15. Machine according to claim 14, characterized in that said compensation means (23) comprise at least one elastic element.

16. Machine according to one of claims 12 to 15, characterized in that said two portions (21, 22) are coupled at a plane parallel to said main longitudinal direction (8).

17. Machine according to claim 6, wherein the respective thickness (Sa, Sb) of the lateral planar portions (16a, 16b) is between 0.3mm and 0.9 mm.

18. Machine as in claim 7, characterized in that the respective thicknesses (Sc, Sd) of the front and rear planar portions (16c, 16d) are between 0.25mm and 0.8 mm.

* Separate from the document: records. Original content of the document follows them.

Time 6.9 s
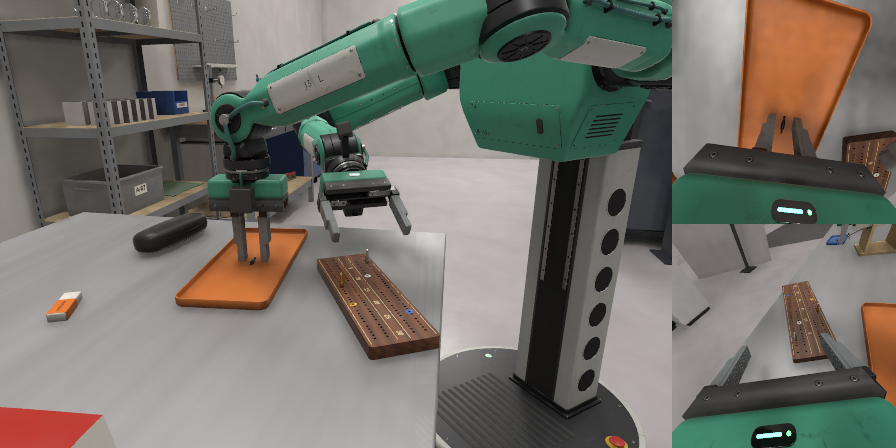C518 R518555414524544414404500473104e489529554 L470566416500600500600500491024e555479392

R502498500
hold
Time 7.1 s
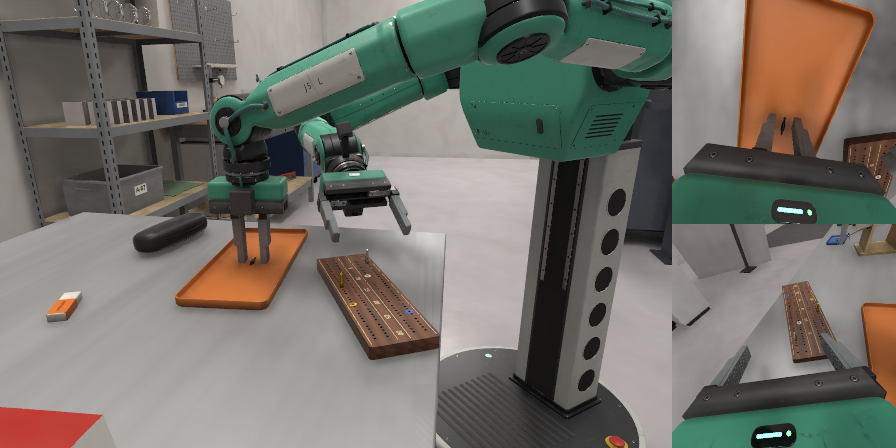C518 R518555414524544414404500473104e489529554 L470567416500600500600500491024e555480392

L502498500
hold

19. Machine according to claim 10, characterized in that said feed path (a) is rectangular in shape.

20. Machine according to claim 15, characterized in that said elastic element is a spring (24).

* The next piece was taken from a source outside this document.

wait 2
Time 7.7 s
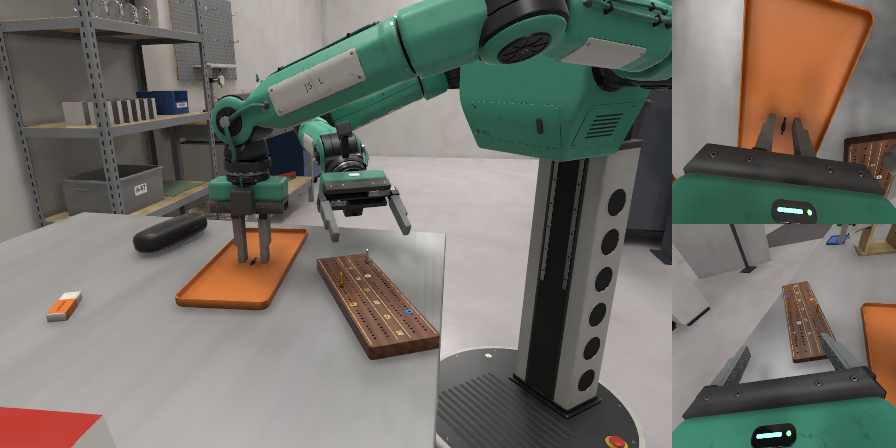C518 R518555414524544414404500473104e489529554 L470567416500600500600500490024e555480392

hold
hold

21. A method for making cigarette filters comprising the steps of:

-inserting a tow (3) of filter material impregnated with a plasticizing fluid into an internal channel (7) of a forming beam (2), wherein the channel (7) extends in a main longitudinal direction (8) and has a cross section which varies along the main longitudinal direction so as to impart to the tow (3) a desired shape to form a continuous rod (4) of filter material,

-conveying the tow (3) along a feed path (10) by means of a porous conveyor (9) configured to slide in the main longitudinal direction (8) in the channel (7) of the forming beam (2), wherein the conveyor conforms to the shape of the cross-section of the inner channel (7) and wraps at least partially around the tow (3),

-blowing a steam flow transversely into the inner channel (7) by means of a nozzle (15) positioned along the feed path (10),

it is characterized in that the preparation method is characterized in that,

the step of blowing steam includes a step of differentiating thicknesses (Sa-Se) of steam flow holes (17a-17e) passing through the nozzle (15).

22. A method for making cigarette filters according to claim 21, characterized in that the thickness (Sa-Se) of the flow holes (17a-17e) for flowing through the nozzle (15) differs according to the position of the inlet duct (19) with respect to the feeding duct (18) of the steam jet.